Press Clippings

Cult Montreal’s #37 Best Montreal Song of 2020

CBC Music 5 More Songs You Need To Hear

“There is a lot of great music coming out of Canada lately, or maybe it is just I know more about this extremely creative scene now…The most interesting album for me nevertheless is by the Montreal based band Lawful Citizen. Their ‘Internal Combustion’ is a wild and captivating mix of heavy guitars, powerful saxophones and a grooving rhythm section. Evan Shay on tenor sax, Aime Duquet on guitar, Antoine Pelegrin on electric bass and Kyle Hutchins on drums are behind this outstanding music, which successfully integrates jazz, metal, electronica and Americana into something new and definitely worth checking out.”

-Wulf Muller, Okeh Records, Germany

“It sounds like a jazz group trying to be a hard rock band, very successfully. If we're talking internal combustion engines, we're talking late 1960s/early 1970s muscle cars with big fat V8s under the hood, and maybe some glass pack mufflers affixed to the hot tailpipes—Dodge Chargers and Pontiac GTOs, painted black…the accelerator gets pounded to the floor, the pistons pump, rear wheels spin on cold blacktop and the street race is on.”

-Dan McClenaghan, All About Jazz, Philadelphia USA

“The post-bop (Lawful Citizen) mix modern themes and harmonies on this album that includes separate tunes and a four part ‘Internal Combustion Suite.’ Of the opus, the ambitious songs include rich guitar work from Duquet propulsed by Hutchins on ‘Suite I’ leading into spacious open lands on ‘Suite II’ before the team gets free and frisky with Shay’s tenor and Pelegrin’s bass on ‘Suite III’ and concluding with an angular ‘Suite IV.’ Modern musings with creative cohesion.”

-George W. Harris, Jazz Weekly, California USA

“Lawful Citizen is a Montreal-based jazz rock band, which, with ‘Internal Combustion’, has created a monster of an expressive work. There is something melodious about the album, but also almost avant-garde, as the goal of the four musicians was to create a distinctive and hard-boiled mix of free jazz and hard rock. The album is fascinating, compassionate and challenging.”

-Ivan Rod, Copenhagen, Denmark

“What is notable about Shay is that he has taken the fundamental knowledge that playing in a Grammy-recognized, award-winning, world-class high-school big band will ultimately give you, and built on it. Shay has grown into a multi-faceted musician who performs avant-garde and deep, improvised music with odd musical configurations (Run & Hide), contemporary jazz ensemble groups (Lawful Citizen) and more traditional combos with his Evan Shay Standards Band.”

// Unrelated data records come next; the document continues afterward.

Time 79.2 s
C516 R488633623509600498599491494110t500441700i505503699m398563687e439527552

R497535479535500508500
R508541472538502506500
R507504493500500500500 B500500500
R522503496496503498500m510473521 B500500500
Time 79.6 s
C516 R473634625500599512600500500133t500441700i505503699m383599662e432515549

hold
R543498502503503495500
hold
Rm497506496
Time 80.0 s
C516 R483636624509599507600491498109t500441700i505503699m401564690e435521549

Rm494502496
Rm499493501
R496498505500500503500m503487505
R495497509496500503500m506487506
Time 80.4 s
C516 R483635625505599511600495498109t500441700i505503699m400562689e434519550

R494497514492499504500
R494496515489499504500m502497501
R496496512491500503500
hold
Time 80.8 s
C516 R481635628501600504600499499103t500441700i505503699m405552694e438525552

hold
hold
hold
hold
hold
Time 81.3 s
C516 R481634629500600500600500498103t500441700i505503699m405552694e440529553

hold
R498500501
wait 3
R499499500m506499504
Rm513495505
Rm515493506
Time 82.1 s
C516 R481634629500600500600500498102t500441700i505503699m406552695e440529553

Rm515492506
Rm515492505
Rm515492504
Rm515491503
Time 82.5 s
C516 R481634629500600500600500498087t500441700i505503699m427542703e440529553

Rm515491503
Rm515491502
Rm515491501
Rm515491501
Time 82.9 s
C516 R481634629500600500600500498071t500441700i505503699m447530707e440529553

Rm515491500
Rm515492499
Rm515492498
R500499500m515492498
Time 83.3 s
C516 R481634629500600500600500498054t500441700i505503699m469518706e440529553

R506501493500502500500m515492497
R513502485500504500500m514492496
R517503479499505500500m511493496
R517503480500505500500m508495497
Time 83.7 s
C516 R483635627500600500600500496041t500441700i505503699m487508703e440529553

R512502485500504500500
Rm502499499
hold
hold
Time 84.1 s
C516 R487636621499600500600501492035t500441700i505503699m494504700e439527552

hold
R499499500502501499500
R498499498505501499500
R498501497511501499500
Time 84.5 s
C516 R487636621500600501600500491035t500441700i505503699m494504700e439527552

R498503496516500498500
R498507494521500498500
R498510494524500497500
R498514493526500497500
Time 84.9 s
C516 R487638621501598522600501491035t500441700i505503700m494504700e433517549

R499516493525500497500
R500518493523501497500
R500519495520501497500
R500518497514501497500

-Scott Morin, CBC Music’s 35 best Canadian jazz artists under 35, Canada

“Lawful Citizen's debut album is multi-genre mix that is powerful and intoxicating and delves the listener into a progressive jazz experience filled with thunderous and unpredictable instrumentation that is mesmerizing, ambitious and at times poignant. I applaud these four talented musicians for stepping outside the boundaries of contemporary jazz and allowing their eclectic visions to create music that is unique and exceptional.”

-Memphis Marty Delia, The Jazz Music Blog, Australia

“This is not music for an ‘afternoon tea.’ The tenor saxophone pulls quietly in the opening track to gradually unleash a small storm...Shay & Co. clearly have a preference for the heavier work. An intriguing debut.”

-Georges Tonla Briquet, Jazz Halo, Belgium

“Internal Combustion by Lawful Citizen is a stunning debut from this Montreal band of guitar/bass/drums/tenor sax. Inspired by the sound a motorcycle makes upon ignition, it goes from metal to jazz to electronica, from beauty to rage, from testosterone-fueled adventurism to lyrical love letters.”

-Mike Greenblatt, The Aquarian Weekly, New Jersey USA

“Evan Shay is its most prominent voice, both as soloist and seemingly as main composer of all eight tracks of this band’s debut. His sidemen, playing electric, bass, electric guitar and drums respectively, provide solid backing for the leader who runs the whole gamut, from breathy whispers to all-out assaults…Their approach is anything but scholarly, as it draws as much from rock, punk and electronica than it does from jazz. All the more power to them, and all the more pleasure for listeners with big ears.”